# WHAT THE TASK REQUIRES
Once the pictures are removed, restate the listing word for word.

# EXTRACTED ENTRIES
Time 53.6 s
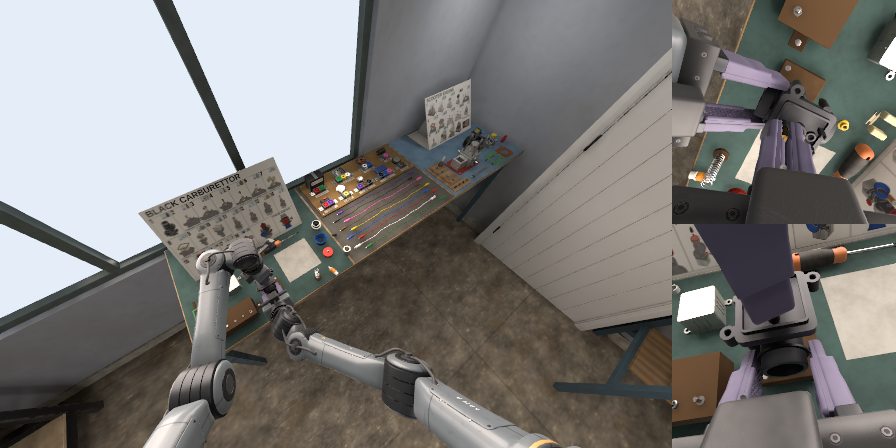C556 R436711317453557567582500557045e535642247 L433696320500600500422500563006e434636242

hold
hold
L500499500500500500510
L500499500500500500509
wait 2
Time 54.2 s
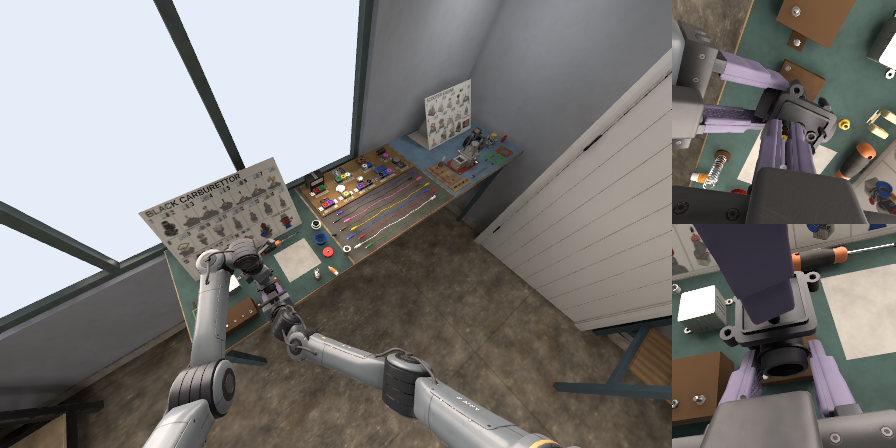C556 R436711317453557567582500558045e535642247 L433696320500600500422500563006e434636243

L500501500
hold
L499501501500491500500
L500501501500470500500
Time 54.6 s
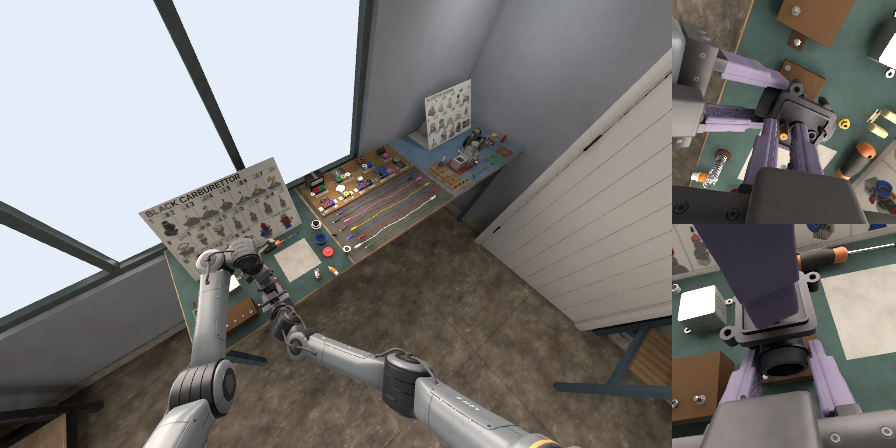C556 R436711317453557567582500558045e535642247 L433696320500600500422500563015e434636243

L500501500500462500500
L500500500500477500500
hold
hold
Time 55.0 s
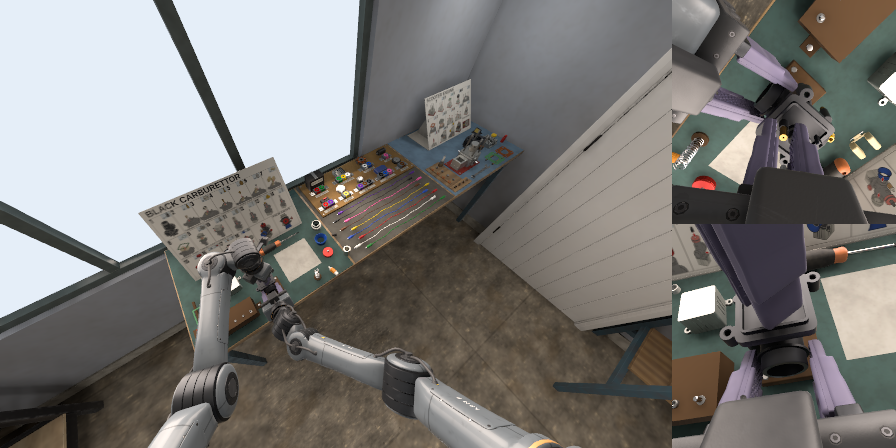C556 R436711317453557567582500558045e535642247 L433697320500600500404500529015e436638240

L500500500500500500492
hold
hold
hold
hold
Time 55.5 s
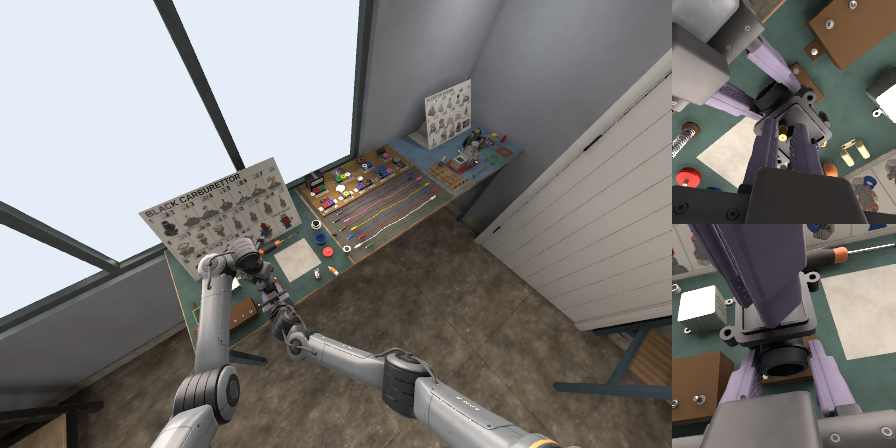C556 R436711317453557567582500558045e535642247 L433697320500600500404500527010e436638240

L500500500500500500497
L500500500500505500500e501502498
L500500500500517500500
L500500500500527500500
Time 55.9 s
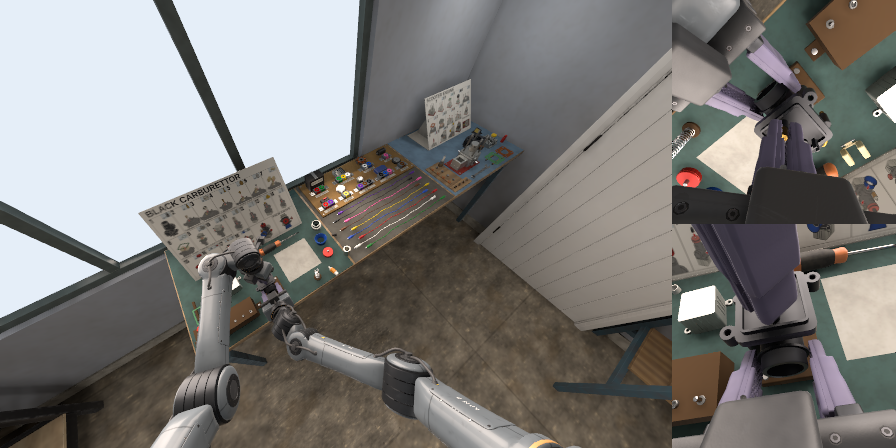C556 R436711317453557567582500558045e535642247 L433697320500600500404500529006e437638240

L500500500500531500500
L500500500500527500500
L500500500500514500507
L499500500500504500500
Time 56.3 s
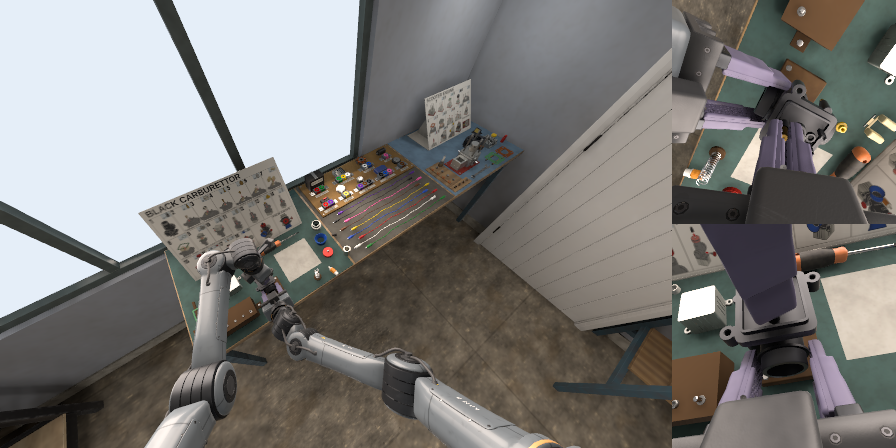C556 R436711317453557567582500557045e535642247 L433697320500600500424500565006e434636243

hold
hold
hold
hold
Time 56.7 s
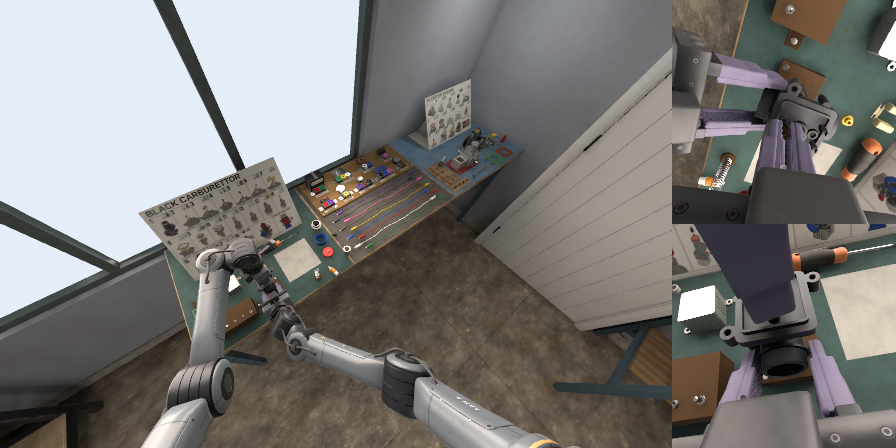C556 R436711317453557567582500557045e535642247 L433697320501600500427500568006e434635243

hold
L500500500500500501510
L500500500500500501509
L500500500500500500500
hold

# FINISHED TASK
Time 53.6 s
C556 R436711317453557567582500557045e535642247 L433696320500600500422500563006e434636242

hold
hold
L500499500500500500510
L500499500500500500509
wait 2
Time 54.2 s
C556 R436711317453557567582500558045e535642247 L433696320500600500422500563006e434636243

L500501500
hold
L499501501500491500500
L500501501500470500500
Time 54.6 s
C556 R436711317453557567582500558045e535642247 L433696320500600500422500563015e434636243

L500501500500462500500
L500500500500477500500
hold
hold
Time 55.0 s
C556 R436711317453557567582500558045e535642247 L433697320500600500404500529015e436638240

L500500500500500500492
hold
hold
hold
hold
Time 55.5 s
C556 R436711317453557567582500558045e535642247 L433697320500600500404500527010e436638240

L500500500500500500497
L500500500500505500500e501502498
L500500500500517500500
L500500500500527500500
Time 55.9 s
C556 R436711317453557567582500558045e535642247 L433697320500600500404500529006e437638240

L500500500500531500500
L500500500500527500500
L500500500500514500507
L499500500500504500500
Time 56.3 s
C556 R436711317453557567582500557045e535642247 L433697320500600500424500565006e434636243

hold
hold
hold
hold
Time 56.7 s
C556 R436711317453557567582500557045e535642247 L433697320501600500427500568006e434635243

hold
L500500500500500501510
L500500500500500501509
L500500500500500500500
hold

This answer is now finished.